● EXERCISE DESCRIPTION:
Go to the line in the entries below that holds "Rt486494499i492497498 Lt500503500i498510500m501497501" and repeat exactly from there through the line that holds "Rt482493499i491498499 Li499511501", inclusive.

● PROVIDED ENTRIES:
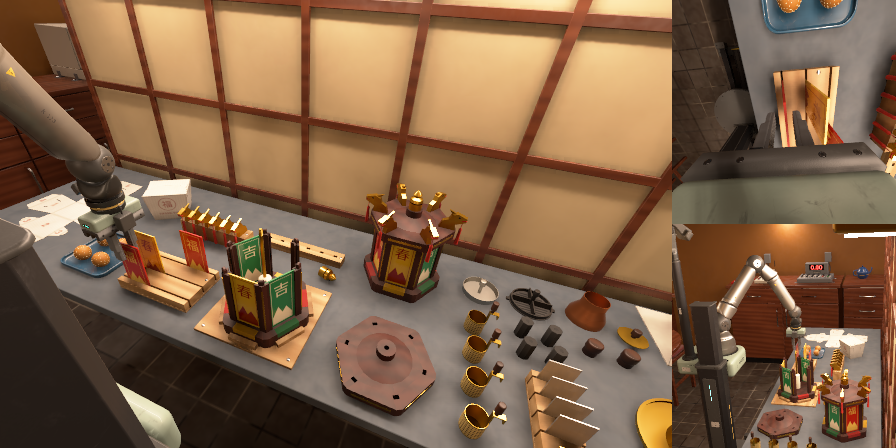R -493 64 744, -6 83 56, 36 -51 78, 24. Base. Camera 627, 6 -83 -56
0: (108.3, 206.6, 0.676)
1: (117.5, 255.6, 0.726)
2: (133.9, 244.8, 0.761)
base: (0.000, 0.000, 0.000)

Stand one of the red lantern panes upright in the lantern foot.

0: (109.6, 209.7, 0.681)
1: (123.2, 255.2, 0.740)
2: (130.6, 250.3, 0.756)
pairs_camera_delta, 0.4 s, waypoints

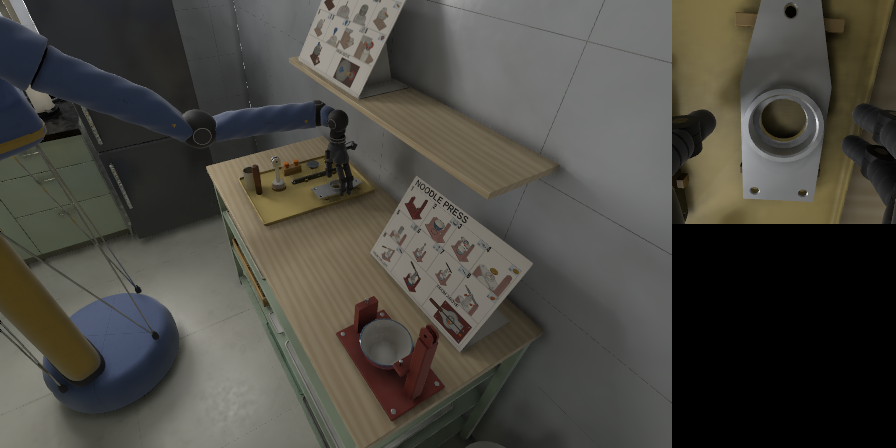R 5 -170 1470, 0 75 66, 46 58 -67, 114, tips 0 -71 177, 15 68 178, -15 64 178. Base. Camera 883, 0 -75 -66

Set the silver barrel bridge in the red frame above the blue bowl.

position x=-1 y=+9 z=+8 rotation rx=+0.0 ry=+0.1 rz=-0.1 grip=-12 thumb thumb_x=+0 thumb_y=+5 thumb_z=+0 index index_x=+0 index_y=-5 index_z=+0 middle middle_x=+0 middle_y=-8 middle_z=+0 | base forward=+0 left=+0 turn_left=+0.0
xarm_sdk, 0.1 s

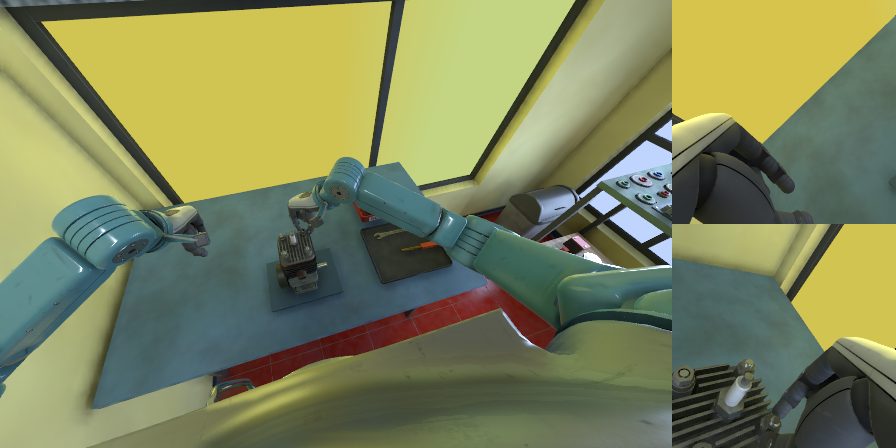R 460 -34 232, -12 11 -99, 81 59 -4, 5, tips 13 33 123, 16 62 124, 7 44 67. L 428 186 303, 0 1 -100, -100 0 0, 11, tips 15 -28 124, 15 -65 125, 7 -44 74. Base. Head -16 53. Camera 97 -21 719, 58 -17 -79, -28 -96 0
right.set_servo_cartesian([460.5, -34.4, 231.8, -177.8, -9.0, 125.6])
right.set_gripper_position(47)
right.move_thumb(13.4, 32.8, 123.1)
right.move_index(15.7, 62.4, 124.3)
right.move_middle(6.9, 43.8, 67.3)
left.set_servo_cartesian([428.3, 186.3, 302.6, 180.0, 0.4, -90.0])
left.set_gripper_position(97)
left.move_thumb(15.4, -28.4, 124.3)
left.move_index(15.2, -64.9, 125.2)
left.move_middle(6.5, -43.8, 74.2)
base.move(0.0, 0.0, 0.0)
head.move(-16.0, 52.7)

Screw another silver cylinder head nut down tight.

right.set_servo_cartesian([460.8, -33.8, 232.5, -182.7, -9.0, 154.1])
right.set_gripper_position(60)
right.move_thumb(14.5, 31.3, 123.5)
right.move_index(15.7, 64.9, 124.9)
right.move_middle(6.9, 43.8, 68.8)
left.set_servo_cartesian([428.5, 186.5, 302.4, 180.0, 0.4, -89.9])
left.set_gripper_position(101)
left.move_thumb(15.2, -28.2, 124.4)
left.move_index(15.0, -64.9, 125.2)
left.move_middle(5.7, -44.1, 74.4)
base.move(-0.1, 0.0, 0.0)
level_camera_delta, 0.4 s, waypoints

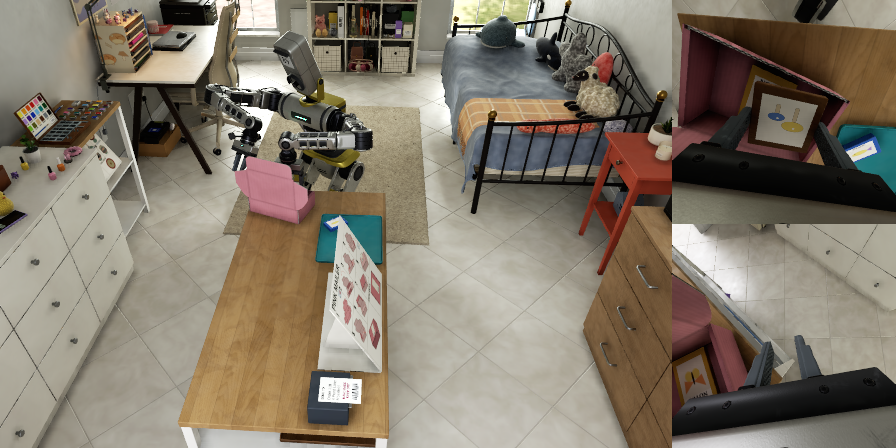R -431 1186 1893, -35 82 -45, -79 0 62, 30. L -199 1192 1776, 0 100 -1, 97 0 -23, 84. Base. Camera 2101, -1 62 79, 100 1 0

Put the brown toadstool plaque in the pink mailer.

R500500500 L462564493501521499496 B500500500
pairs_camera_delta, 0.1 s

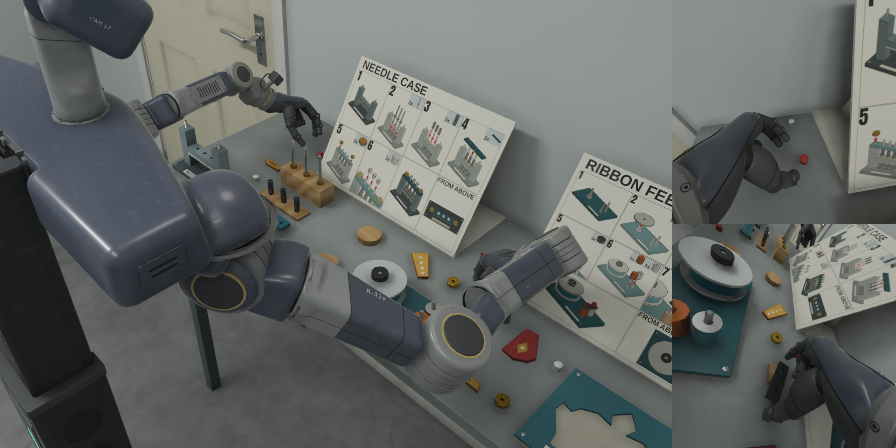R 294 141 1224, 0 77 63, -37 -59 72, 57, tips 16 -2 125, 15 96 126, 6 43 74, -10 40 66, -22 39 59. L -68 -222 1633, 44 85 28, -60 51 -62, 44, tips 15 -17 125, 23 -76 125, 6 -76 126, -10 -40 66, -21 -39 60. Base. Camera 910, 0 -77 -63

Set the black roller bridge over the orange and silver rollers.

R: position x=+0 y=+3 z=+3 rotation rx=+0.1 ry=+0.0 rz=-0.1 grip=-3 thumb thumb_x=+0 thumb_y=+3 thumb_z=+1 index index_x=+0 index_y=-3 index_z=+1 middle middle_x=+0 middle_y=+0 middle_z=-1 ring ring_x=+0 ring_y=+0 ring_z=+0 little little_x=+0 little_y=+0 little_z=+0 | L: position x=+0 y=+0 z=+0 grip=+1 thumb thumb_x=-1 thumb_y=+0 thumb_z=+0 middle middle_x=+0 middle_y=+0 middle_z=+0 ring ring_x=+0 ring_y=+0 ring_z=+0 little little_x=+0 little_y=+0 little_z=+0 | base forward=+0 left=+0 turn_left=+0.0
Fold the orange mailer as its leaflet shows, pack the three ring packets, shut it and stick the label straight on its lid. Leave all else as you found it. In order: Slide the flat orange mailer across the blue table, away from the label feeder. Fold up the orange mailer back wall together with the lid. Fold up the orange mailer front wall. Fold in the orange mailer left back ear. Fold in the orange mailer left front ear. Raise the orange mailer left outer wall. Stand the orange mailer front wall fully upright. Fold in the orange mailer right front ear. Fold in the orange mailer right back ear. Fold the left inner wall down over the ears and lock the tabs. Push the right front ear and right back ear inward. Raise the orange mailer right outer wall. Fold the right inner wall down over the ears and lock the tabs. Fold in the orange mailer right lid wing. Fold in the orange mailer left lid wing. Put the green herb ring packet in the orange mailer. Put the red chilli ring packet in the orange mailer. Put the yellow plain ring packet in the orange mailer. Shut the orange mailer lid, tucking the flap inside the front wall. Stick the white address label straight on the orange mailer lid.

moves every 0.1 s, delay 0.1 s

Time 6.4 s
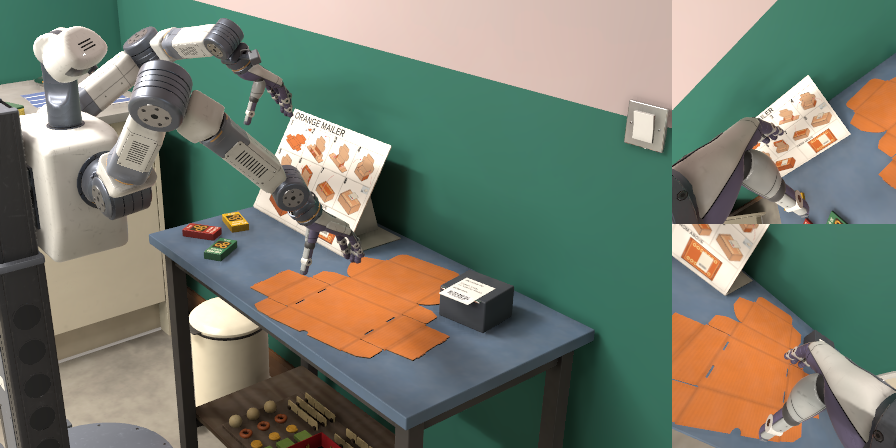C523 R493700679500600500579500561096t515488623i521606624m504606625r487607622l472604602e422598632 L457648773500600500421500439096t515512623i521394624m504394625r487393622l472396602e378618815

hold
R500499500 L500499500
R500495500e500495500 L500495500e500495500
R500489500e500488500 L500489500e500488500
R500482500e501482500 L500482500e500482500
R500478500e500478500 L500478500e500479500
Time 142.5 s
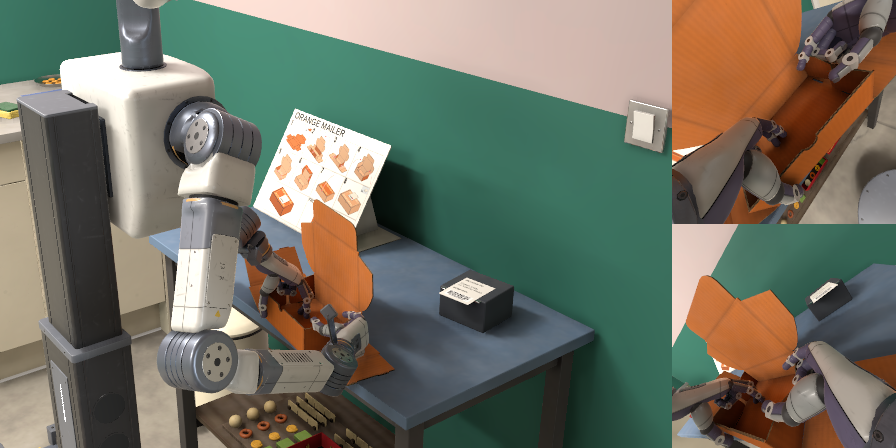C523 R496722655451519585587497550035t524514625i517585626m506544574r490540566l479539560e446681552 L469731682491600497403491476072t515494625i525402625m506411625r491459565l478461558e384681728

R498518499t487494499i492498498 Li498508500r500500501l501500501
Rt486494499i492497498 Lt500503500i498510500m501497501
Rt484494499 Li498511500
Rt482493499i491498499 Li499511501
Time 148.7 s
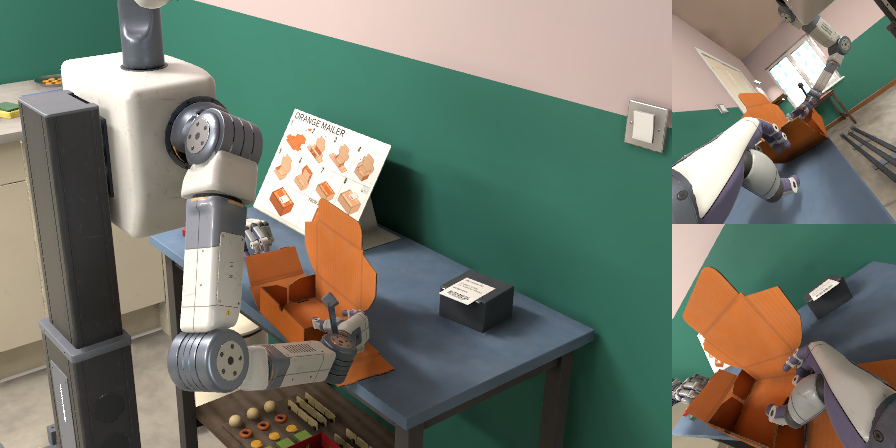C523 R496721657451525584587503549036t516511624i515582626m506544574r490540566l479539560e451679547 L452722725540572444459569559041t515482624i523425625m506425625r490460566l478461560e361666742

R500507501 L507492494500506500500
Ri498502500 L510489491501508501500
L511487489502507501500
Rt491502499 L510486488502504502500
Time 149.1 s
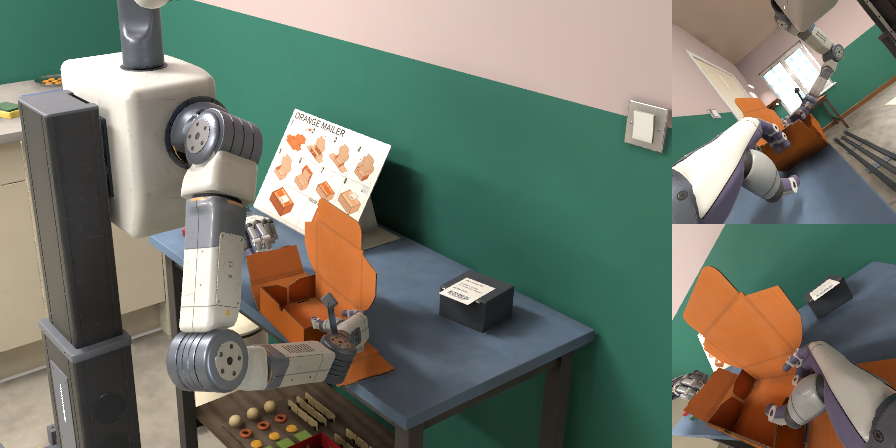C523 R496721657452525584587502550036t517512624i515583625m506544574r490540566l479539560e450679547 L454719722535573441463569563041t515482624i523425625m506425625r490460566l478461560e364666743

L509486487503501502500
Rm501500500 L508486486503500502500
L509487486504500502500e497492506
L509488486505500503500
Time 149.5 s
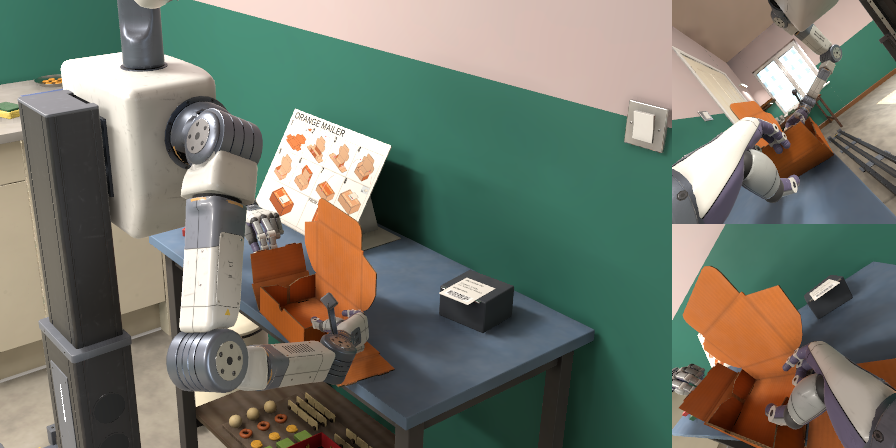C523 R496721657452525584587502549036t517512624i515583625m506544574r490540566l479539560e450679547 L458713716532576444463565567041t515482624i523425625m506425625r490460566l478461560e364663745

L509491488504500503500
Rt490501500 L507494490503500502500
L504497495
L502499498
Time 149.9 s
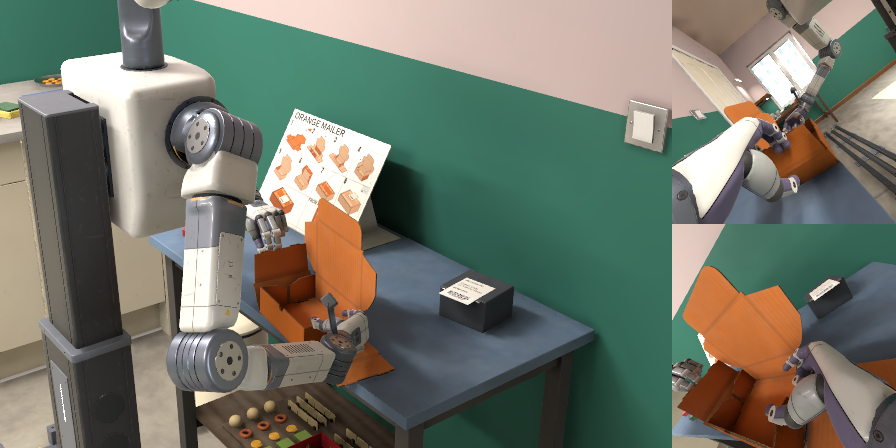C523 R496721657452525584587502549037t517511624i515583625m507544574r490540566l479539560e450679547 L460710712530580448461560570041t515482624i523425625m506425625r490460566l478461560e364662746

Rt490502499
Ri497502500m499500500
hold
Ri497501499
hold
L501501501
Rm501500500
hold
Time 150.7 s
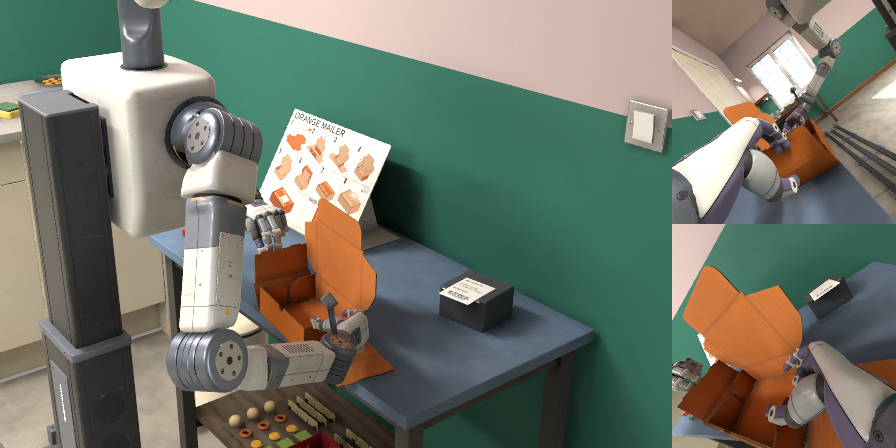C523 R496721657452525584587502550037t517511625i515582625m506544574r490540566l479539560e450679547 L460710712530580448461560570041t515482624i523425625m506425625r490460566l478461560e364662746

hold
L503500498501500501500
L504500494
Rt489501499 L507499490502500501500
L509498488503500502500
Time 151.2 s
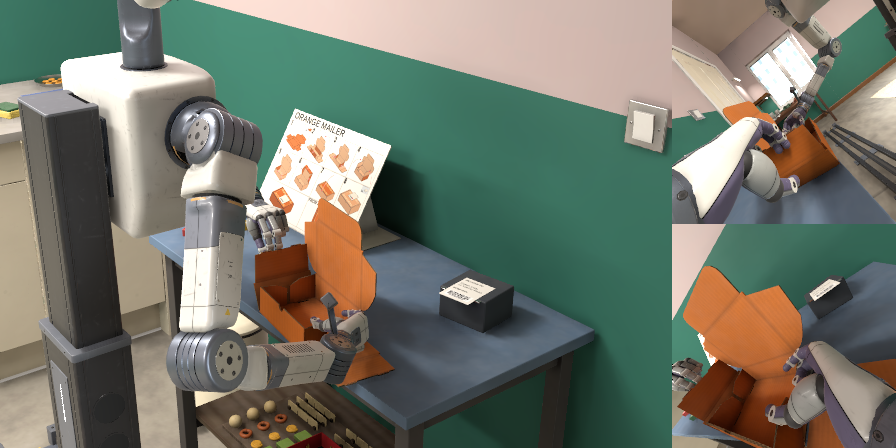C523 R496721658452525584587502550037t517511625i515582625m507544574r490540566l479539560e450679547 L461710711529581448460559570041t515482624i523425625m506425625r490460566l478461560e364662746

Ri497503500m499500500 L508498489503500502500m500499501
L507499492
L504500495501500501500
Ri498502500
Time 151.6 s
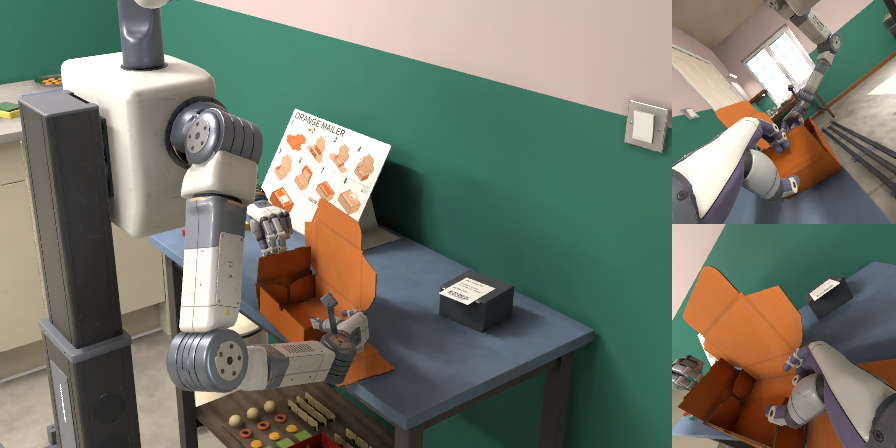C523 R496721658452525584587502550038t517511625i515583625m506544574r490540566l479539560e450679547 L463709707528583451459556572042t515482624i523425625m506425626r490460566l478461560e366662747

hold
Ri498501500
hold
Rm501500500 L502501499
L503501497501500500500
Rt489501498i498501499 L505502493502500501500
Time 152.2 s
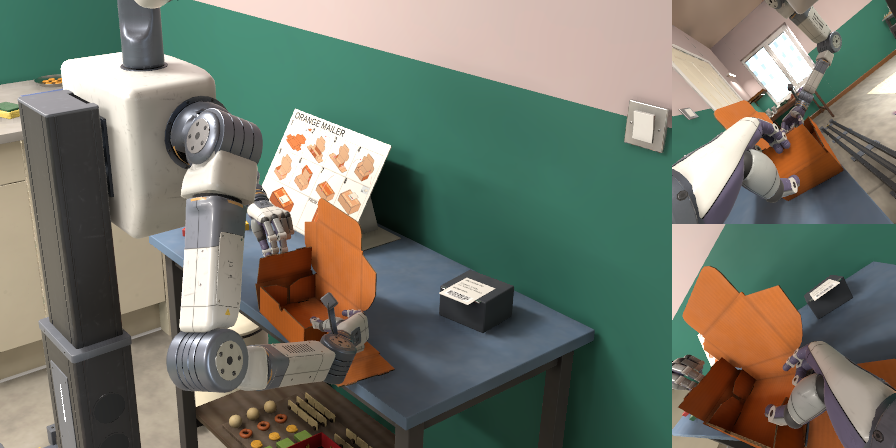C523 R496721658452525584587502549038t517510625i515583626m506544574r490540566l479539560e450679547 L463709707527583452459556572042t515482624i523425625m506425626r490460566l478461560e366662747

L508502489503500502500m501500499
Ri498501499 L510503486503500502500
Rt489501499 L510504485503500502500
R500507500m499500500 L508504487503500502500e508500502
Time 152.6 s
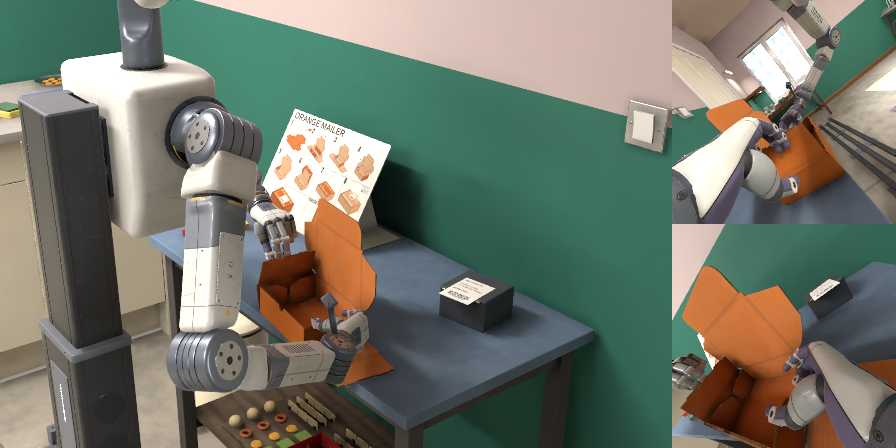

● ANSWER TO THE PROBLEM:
Rt486494499i492497498 Lt500503500i498510500m501497501
Rt484494499 Li498511500
Rt482493499i491498499 Li499511501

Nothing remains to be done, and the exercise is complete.